L’indagine in California

C’è poi un primo studio sierologico statunitense, non peer reviewEd e pubblicato in preprint su medrxiv, che è stato condotto in California e precisamente nella provincia di Santa Clara. I ricercatori hanno coinvolto i partecipanti tramite avvisi su Facebook e hanno svolto test sierologici su 3.300 persone. I loro risultati mostrano che le percentuali di popolazione colpita oscillerebbero fra circa il 2,5 e il 4%. Queste cifre corrispondono a una stima di 80mila persone colpite, circa 50 volte più alta rispetto ai positivi rilevati (tramite i tamponi).

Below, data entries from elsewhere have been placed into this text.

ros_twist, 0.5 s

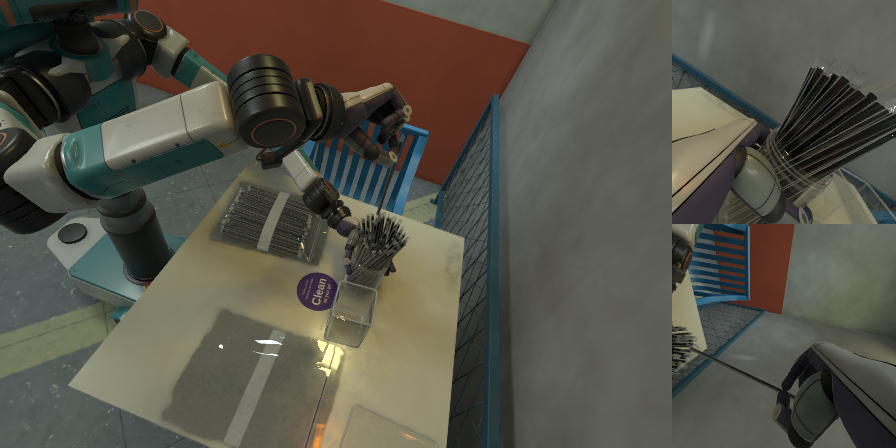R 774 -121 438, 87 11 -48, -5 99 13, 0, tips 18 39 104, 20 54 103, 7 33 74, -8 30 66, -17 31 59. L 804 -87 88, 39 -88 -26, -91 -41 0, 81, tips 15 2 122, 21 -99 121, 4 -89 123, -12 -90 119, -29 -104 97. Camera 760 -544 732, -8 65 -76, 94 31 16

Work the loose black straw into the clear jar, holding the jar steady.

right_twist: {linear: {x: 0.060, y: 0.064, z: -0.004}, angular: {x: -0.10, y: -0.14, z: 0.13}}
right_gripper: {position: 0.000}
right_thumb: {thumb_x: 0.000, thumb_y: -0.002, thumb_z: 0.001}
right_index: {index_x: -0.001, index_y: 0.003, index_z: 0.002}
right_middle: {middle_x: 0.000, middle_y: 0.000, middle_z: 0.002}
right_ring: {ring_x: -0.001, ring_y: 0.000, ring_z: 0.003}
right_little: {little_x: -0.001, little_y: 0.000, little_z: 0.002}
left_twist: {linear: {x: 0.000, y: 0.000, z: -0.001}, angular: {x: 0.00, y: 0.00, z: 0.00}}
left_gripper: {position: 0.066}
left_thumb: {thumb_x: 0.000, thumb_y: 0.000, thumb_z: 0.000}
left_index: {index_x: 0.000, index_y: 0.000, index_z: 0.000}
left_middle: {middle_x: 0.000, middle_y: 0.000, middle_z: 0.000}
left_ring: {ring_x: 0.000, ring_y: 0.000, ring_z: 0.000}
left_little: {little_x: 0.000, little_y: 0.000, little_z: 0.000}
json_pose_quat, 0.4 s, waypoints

E questo abbasserebbe notevolmente la letalità, il rapporto fra deceduti e contagiati, dato che i contagiati sarebbero molti di più. E questa potrebbe essere una ragione per valutare se stringenti misure restrittive e lockdown siano utili e abbiano un senso, come scrivono Eran Bendavid, che ha coordinato lo studio insieme a Jay Bhattacharya, e il coautore John Ioannidis. Ma anche in questo caso qualcuno solleva delle perplessità che riguardano le modalità di selezione del campione, dato che le persone coinvolte tramite Facebook potrebbero aver partecipato perché avevano sintomi simil-influenzali e dunque anche in questo caso potrebbe esserci una sovrastima dei casi con immunità.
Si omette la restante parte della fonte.